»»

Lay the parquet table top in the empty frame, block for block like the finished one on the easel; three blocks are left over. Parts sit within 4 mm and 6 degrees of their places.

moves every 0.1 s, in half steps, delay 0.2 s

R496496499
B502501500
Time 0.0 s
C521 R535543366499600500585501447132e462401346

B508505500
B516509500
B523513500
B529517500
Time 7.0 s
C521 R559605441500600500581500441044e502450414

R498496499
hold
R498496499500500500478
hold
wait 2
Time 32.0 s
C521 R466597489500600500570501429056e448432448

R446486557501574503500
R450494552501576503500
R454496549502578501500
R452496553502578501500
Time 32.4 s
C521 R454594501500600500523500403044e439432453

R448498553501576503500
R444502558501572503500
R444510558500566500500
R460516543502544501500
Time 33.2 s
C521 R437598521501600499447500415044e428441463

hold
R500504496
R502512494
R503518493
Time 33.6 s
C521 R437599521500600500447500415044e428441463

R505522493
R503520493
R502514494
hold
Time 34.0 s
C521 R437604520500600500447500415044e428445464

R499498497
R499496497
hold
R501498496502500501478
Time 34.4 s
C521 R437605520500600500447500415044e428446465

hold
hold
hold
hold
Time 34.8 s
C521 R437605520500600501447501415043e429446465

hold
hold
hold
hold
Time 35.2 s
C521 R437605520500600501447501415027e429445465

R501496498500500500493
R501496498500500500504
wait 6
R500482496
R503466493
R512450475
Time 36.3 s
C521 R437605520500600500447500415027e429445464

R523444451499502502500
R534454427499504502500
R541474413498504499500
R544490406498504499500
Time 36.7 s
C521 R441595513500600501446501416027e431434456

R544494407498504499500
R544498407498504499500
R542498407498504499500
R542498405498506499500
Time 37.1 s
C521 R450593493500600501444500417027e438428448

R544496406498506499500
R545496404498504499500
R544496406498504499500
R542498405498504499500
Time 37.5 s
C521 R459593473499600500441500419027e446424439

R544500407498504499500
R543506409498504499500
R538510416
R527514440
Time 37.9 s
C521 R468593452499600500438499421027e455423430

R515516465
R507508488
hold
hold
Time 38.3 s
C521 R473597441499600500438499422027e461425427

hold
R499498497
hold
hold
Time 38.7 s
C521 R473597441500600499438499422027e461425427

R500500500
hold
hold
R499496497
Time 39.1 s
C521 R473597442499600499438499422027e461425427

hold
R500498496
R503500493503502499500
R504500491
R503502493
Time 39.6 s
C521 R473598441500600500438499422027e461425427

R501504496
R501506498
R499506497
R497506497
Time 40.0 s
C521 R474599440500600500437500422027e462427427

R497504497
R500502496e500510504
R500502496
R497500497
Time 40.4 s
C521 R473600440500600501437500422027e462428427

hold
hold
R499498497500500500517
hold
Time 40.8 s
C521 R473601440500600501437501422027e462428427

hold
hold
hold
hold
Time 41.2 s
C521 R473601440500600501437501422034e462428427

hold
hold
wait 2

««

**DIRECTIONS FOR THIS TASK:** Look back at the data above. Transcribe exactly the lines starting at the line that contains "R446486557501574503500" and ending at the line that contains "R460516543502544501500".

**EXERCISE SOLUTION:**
R446486557501574503500
R450494552501576503500
R454496549502578501500
R452496553502578501500
Time 32.4 s
C521 R454594501500600500523500403044e439432453

R448498553501576503500
R444502558501572503500
R444510558500566500500
R460516543502544501500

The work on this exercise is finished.